With market uncertainty and low rates potentially cutting into returns, advisors need to consider cheaper products to reduce client costs, portfolio managers said Monday at an industry conference.
“In a world where expected returns are going to be very low, we advisors have to be very mindful of the drag that we are creating by the fees that we charge,” said John De Goey, portfolio manager at Wellington Altus Private Wealth in Toronto.
De Goey was speaking at the Inside ETFs Canada conference, which is being held virtually on Nov. 9-10. He was on a panel with Raymond James senior vice-president and portfolio manager Linda Shick and Endeavour Wealth Management president Grant White.
“My view is that we haven’t even begun to see the pain that we’re really going to see with regard to coronavirus,” De Goey said.

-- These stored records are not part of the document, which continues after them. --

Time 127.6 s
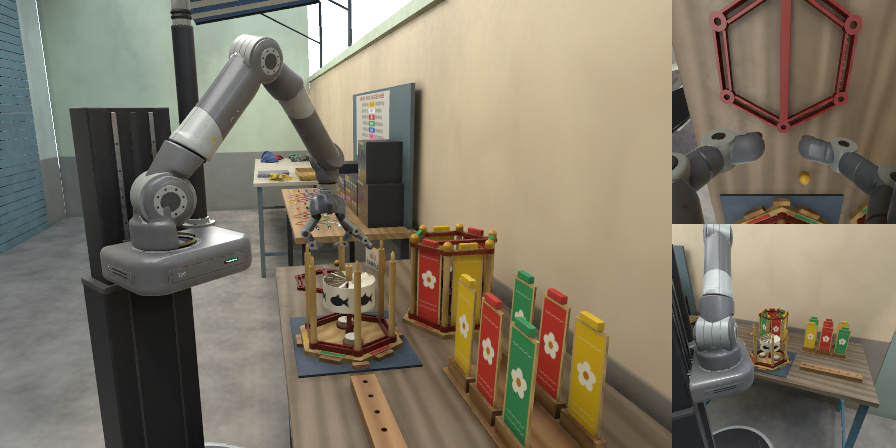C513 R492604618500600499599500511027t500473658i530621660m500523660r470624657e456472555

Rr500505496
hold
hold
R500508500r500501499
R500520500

Returns for a 50-50 portfolio may not be higher than 3% while interest rates are at rock bottom and the economic outlook is uncertain, he said. That means clients in mutual funds that charge 2.25% would see three-quarters of their returns eaten up by costs.
Many advisors are targeting high-net-worth clients, De Goey said, but the biggest challenge will be serving accounts with less than $500,000. Advisors need to maintain a reliable client experience where the client is getting value, but advisors also need to be paid.
He said advisors might be justified in charging a premium for advice — say, 1.2% — if they sell low-cost products, notably ETFs, that keep the all-in cost for clients well below what they would be paying for mutual funds.
White said the industry has been underperforming in terms of the value many advisors deliver. He is also looking to drive down clients’ product costs with ETFs, separately management accounts, and by working with issuers on fees.
“If you’re reasonably concentrated in working with a set group of product manufacturers, they might be open to negotiation,” he said.
The panelists also discussed portfolio positioning at a time of both frothy valuations and deep economic uncertainty. The S&P 500 surpassed its all-time high Monday on encouraging Covid-19 vaccine data.
Nonetheless, “we are still one bad news story away from a 20% drop,” White said.
While overall valuations aren’t attractive, he said he’s keeping an eye on opportunities in businesses where there will be pent-up demand post-pandemic, such as the travel industry.
“We might see an effect of something like the roaring ’20s,” with money set aside and waiting to be deployed, White said. “We might see a nice little boom post-pandemic. We’re keeping an eye on things like that and really looking hard for valuations to see if we can get some attractive entry points.”
De Goey warned that there may be more “political grenades to be launched” in the months leading up to Joe Biden’s inauguration as U.S. president on Jan. 20. Court cases, even if unwarranted, could create market uncertainty.
Shick said advisors will face pressure about performance expectations after markets have rebounded so dramatically this year. Advisors will need to explain portfolio performance in terms of risks and specific goals, she said.
Shick also pointed to “a lot of sentiment change” in the markets right now that could create opportunities in the coming weeks. She said she would be looking to increase her technology weighting, for example.
Editor’s note: Advisor’s Edge and Investment Executive are media sponsors for this year’s Inside ETFs Canada event. This story was written independent of the sponsorship.